The Chairperson (Mr O'Toole): OK. That is helpful. The right of access is obviously a huge part of the Department's ability. You might be able to give us a sense of what this Bill confers on the Fiscal Council when it comes to the legal power to require information.
Mr Mulholland: The requirement for access to information is a key part of any of these institutions. At the minute, the Fiscal Council has memorandums of understanding with individual Departments — or with the Civil Service. I am not entirely sure about that. I need to consider further exactly how this will be different to what it already has, other than giving it that statutory basis where it may feel that, at present, there is a lack of information coming or those memorandums of understanding are not as robust as they could be. It, perhaps, feels that providing that legal and statutory footing would make those more robust.

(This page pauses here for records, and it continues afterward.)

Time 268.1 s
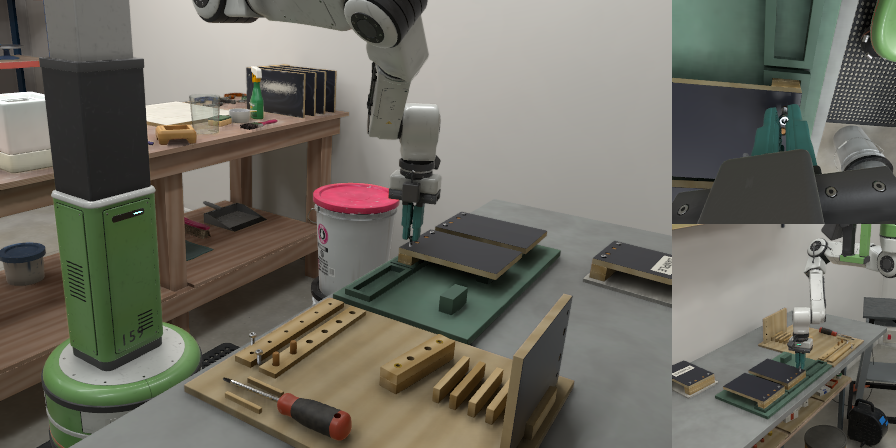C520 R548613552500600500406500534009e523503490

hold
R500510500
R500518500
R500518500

A key aspect of that access to information is the robustness of that information and the quality and timeliness of it. Perhaps the legislation may give more backing to that and make requirements for that to be more timely so that they can get better agreement with the individual —. As I say, it involves Northern Ireland Departments, and I suspect that, as institutions, they will probably want to have agreements with other relevant institutions, but that might fall outside the Bill at present. It may not be possible to get —.
Mr Mulholland: Whitehall Departments.
The Chairperson (Mr O'Toole): Is there an explicit —? I might have missed it. I am looking for how explicitly it gives the Fiscal Council the power to compel or get information. Clause 6(1) gives the council:
"complete discretion in carrying out its functions".
"In particular ... the Council is not subject to the direction or control of—
(a) a Minister,
(b) a Northern Ireland department,
(c) a Minister of the Crown or a department of the government of the United Kingdom, or
(d) the Assembly."
"subsections (1) and (2) are subject to any duty imposed on the Council by any statutory provision (including this Act)."
We may want to unpack more what subsection (3) means and to what extent that negates the previous requirements.
Mr Mulholland: You could look at the previous Finance Committee report from 2021 and what was being suggested there about access to information. There was more detail that could be considered when it comes to how to frame access to information and the roles and responsibilities there. I think that we have that in the paper at some point, but, off the top of my head, I do not know exactly where.
The Chairperson (Mr O'Toole): OK. It would be helpful to get that.
No other members have questions for Nathan at this stage. Nathan, that was helpful. Thank you both very much for the report. I suspect that we will call on you either to give oral evidence or for follow-up questions. Thanks also to Rachel.